By then they felt cramped so got out of the car and eased their limbs. Clouds full of rain loomed menacingly. Jason spoke to the driver: ‘You have done us well and thank you. What I want you to do now is to drive on to the village where there is bound to be a shop. Look for three plastic sheets and buy them. I can’t see us being able to cook for the next forty-eight hours so look out for anything tinned, fish will do, not forgetting to buy or borrow a tin opener, as well as some biscuits.’

‘I have a bottle with me. If I clean it out shall I bring some tea back with me?’

‘Yes, that’s a fine idea.’ He groped in his pocket and gave the driver some money. ‘Be as quick as you can.

Away went the driver and in half an hour returned with all that had been asked for. He was only just in time as it started to rain and the plastic sheets were immediately draped over their shoulders. They swigged the tea by turns, feeling the better for it. ‘You’ll be all right on your own, will you?’ Jason asked the driver.

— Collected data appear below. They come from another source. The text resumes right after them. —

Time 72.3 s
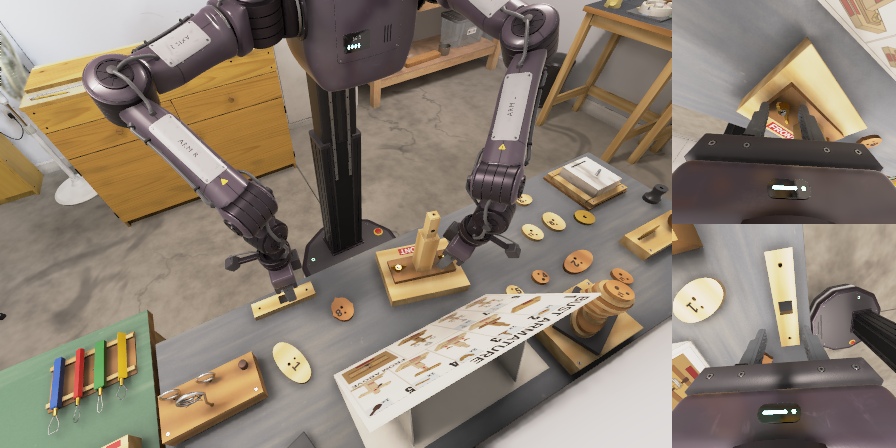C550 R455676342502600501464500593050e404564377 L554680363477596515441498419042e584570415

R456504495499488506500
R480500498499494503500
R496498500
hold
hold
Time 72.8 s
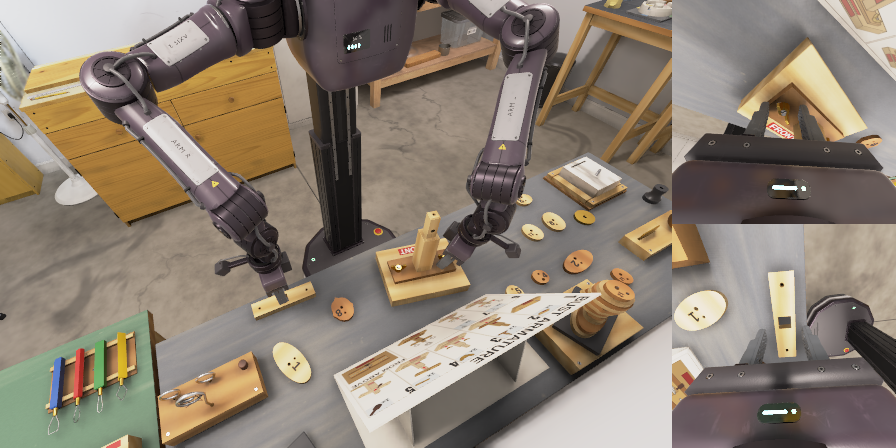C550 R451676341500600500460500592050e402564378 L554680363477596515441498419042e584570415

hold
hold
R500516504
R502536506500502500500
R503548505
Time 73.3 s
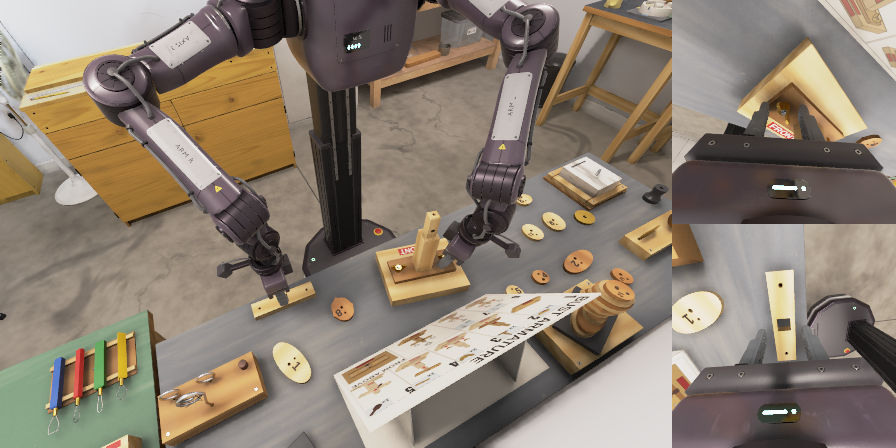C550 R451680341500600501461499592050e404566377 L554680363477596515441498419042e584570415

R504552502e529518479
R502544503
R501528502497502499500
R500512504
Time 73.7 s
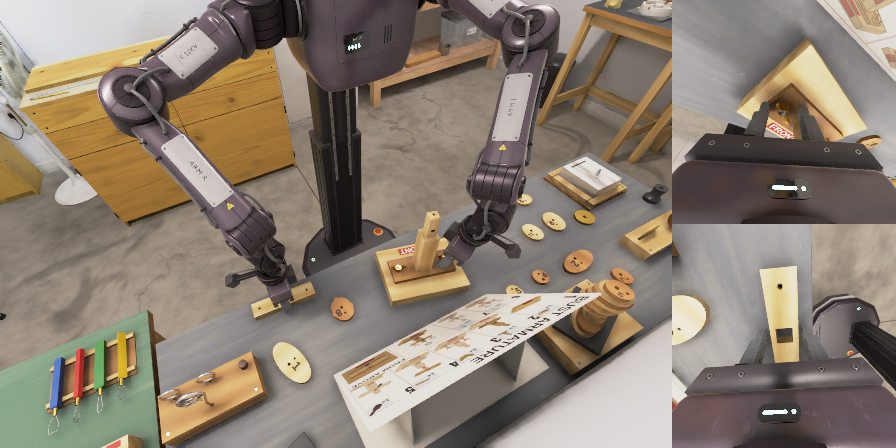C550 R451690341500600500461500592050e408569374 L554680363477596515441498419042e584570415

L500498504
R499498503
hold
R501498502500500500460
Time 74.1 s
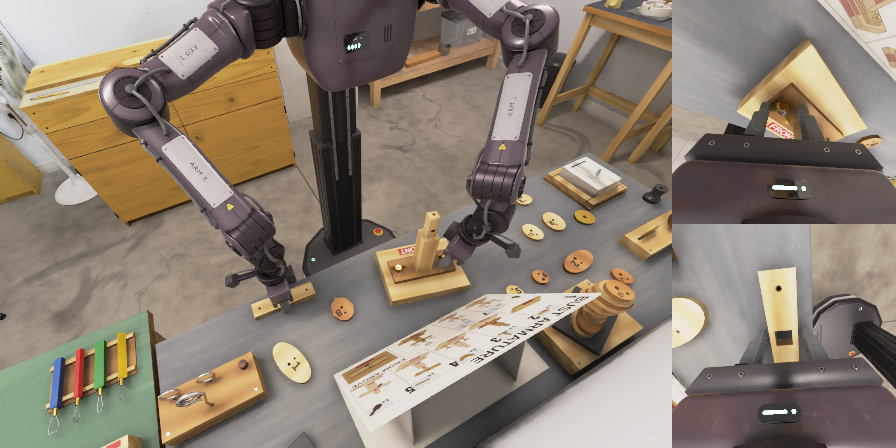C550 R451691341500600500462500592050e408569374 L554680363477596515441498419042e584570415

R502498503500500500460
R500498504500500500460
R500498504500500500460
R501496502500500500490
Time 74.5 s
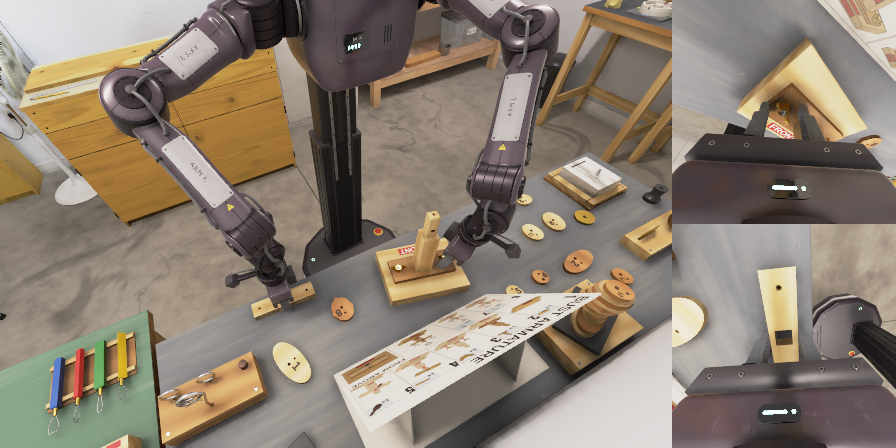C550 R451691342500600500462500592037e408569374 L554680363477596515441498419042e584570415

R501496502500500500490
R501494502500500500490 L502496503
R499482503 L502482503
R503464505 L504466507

‘Yes. When will you want me back here?’

‘Tomorrow, late afternoon.’

The driver drove off and the three men moved along a path towards the jungle, hoping to find a shack used for the night when people stay out in the fields to watch the paddy.

At dusk they espied a lean-to hut. ‘We’ll doss down here,’ said Jason. ‘I expect it will be full of fleas.’ And it was.

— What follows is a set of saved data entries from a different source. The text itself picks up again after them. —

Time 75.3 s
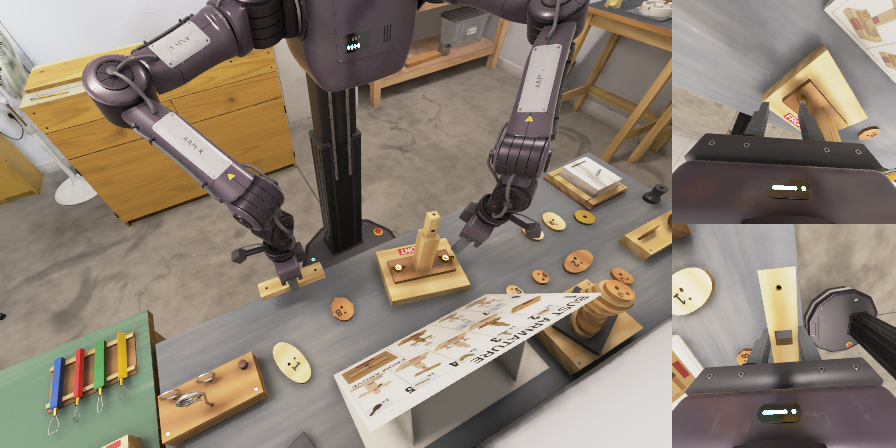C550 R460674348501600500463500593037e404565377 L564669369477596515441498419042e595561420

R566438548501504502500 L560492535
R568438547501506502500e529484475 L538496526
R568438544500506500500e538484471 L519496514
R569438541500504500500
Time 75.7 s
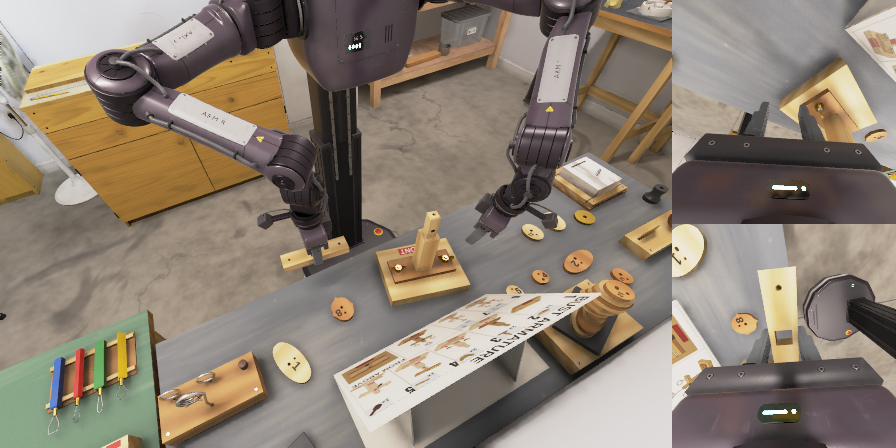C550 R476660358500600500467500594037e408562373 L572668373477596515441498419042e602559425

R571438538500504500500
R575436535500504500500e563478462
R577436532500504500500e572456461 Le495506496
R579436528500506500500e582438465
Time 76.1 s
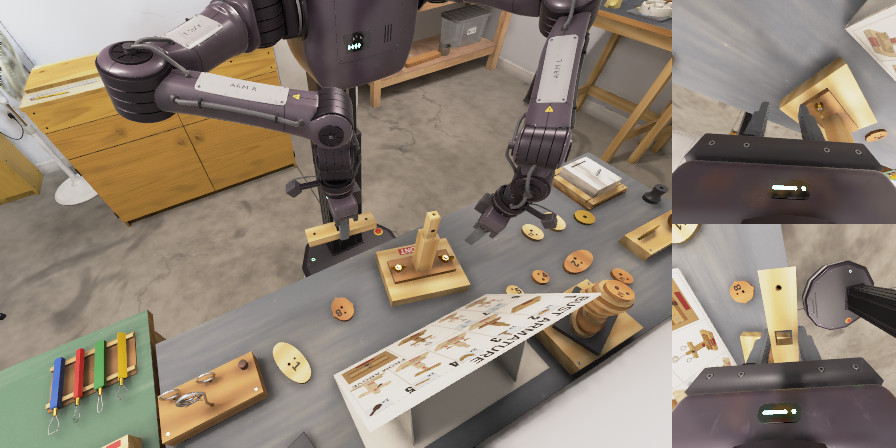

Ah Fat had hoped that, if lucky, he and his bodyguard could reach the RV above the old mining quarry on the west side of Gunong Lang before their absence, especially his, was noticed. At worst they had at least twelve hours’ start on any follow-up group, probably even longer if the rain had obliterated their foot prints. He had told his bodyguard to fill a haversack, unobtrusively, with enough ‘hard tack’ provisions to last the pair of them for forty-eight hours.

Jason, Chakré and Wang Ming had a restless night, bitten by fleas and a wind off Gunong Lang making it colder than usual. ‘Tell you what, let’s make a fire and heat up a tin of fish before we start off. Get us warm and give us a bit of strength.’